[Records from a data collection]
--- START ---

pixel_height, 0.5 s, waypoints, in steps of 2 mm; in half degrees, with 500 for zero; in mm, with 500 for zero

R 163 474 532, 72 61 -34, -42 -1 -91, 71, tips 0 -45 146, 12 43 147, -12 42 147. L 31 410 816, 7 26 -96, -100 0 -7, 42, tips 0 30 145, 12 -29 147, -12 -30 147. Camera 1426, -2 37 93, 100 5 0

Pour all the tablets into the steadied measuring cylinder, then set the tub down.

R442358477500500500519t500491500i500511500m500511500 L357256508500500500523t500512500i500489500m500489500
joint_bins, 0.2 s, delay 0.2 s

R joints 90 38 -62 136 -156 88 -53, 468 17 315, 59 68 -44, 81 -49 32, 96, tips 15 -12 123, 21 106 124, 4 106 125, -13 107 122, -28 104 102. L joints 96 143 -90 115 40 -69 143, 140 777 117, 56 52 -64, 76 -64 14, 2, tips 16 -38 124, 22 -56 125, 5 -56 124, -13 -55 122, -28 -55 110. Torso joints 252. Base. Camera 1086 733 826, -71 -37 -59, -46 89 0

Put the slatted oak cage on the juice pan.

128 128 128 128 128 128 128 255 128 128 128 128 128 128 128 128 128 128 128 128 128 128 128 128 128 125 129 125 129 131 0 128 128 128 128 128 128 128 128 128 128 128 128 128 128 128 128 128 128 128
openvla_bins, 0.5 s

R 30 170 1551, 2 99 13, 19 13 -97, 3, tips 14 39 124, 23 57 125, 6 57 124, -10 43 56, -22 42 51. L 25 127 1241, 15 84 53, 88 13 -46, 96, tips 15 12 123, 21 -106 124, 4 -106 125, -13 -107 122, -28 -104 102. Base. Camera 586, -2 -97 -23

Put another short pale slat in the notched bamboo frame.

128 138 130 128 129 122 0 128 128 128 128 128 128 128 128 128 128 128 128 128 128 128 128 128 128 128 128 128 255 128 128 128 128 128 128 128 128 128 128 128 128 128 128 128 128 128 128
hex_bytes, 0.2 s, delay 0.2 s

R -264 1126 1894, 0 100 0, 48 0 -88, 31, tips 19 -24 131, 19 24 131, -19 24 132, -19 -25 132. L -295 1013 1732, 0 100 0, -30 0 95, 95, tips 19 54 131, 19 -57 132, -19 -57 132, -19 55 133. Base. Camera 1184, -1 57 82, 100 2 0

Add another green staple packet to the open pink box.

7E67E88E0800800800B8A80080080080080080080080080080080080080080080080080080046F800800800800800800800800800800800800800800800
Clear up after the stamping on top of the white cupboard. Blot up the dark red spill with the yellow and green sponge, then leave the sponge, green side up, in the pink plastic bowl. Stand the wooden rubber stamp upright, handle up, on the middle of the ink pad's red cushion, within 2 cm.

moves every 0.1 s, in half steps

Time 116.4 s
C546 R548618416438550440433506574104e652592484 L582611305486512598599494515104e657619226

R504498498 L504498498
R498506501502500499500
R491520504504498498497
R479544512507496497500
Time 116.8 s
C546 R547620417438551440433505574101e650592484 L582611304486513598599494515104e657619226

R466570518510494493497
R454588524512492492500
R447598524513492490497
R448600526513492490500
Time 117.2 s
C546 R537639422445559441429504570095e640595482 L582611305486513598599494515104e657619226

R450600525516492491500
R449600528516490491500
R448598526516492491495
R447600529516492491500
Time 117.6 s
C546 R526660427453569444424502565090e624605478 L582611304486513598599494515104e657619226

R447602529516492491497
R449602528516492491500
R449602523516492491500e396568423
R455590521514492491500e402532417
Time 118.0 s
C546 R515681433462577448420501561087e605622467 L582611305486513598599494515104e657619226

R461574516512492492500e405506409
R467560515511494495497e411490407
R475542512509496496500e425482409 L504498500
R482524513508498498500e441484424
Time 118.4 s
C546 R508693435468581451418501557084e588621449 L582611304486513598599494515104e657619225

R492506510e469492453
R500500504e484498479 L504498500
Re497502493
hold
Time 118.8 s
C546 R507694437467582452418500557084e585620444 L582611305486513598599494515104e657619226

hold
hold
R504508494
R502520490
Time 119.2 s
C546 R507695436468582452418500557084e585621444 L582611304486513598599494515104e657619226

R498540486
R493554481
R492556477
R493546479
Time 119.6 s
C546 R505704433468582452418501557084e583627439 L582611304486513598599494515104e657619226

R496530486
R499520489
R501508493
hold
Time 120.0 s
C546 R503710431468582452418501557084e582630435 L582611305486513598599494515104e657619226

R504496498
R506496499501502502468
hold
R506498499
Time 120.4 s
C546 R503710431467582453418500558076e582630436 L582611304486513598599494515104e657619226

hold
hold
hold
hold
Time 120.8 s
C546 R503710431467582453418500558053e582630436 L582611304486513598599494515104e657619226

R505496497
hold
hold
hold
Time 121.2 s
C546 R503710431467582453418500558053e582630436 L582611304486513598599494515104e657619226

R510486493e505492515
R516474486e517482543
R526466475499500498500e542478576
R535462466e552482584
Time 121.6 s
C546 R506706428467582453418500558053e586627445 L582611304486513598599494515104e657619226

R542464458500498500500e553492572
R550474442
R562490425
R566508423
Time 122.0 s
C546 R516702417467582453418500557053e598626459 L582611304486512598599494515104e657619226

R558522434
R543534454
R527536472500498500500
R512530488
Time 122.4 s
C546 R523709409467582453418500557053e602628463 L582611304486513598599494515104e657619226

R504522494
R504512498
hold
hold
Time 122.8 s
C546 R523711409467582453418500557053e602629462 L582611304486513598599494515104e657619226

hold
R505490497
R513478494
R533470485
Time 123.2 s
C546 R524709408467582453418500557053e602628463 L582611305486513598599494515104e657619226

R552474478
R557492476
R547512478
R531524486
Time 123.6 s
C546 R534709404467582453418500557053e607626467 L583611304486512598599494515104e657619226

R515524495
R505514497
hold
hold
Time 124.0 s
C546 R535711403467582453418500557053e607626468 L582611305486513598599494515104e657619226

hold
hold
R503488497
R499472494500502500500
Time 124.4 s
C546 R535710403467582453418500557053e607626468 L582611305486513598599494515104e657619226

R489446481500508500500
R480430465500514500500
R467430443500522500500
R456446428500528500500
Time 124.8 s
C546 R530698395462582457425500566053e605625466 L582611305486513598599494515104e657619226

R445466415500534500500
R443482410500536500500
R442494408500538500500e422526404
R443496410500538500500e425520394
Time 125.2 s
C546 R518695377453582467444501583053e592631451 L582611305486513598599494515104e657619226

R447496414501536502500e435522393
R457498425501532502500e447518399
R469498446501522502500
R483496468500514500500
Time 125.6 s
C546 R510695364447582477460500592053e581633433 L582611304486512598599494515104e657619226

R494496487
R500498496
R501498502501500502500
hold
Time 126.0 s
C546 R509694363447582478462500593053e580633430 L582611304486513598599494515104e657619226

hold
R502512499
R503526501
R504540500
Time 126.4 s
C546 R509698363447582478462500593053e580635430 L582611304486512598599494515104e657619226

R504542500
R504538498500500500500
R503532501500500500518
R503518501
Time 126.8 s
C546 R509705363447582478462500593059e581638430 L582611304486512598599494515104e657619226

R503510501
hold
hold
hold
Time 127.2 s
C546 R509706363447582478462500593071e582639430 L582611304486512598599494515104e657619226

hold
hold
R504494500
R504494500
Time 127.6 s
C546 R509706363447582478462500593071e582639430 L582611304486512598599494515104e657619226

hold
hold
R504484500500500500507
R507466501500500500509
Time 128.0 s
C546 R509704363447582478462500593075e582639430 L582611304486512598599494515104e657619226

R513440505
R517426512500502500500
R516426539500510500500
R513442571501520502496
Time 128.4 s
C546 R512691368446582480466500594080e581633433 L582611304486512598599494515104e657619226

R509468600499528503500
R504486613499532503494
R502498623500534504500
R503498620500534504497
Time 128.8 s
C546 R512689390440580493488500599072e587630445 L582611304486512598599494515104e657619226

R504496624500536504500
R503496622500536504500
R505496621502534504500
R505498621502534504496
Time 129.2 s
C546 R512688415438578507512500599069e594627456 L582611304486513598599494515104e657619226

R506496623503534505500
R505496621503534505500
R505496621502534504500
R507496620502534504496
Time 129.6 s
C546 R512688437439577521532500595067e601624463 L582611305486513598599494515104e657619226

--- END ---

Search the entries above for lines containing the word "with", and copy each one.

pixel_height, 0.5 s, waypoints, in steps of 2 mm; in half degrees, with 500 for zero; in mm, with 500 for zero
Clear up after the stamping on top of the white cupboard. Blot up the dark red spill with the yellow and green sponge, then leave the sponge, green side up, in the pink plastic bowl. Stand the wooden rubber stamp upright, handle up, on the middle of the ink pad's red cushion, within 2 cm.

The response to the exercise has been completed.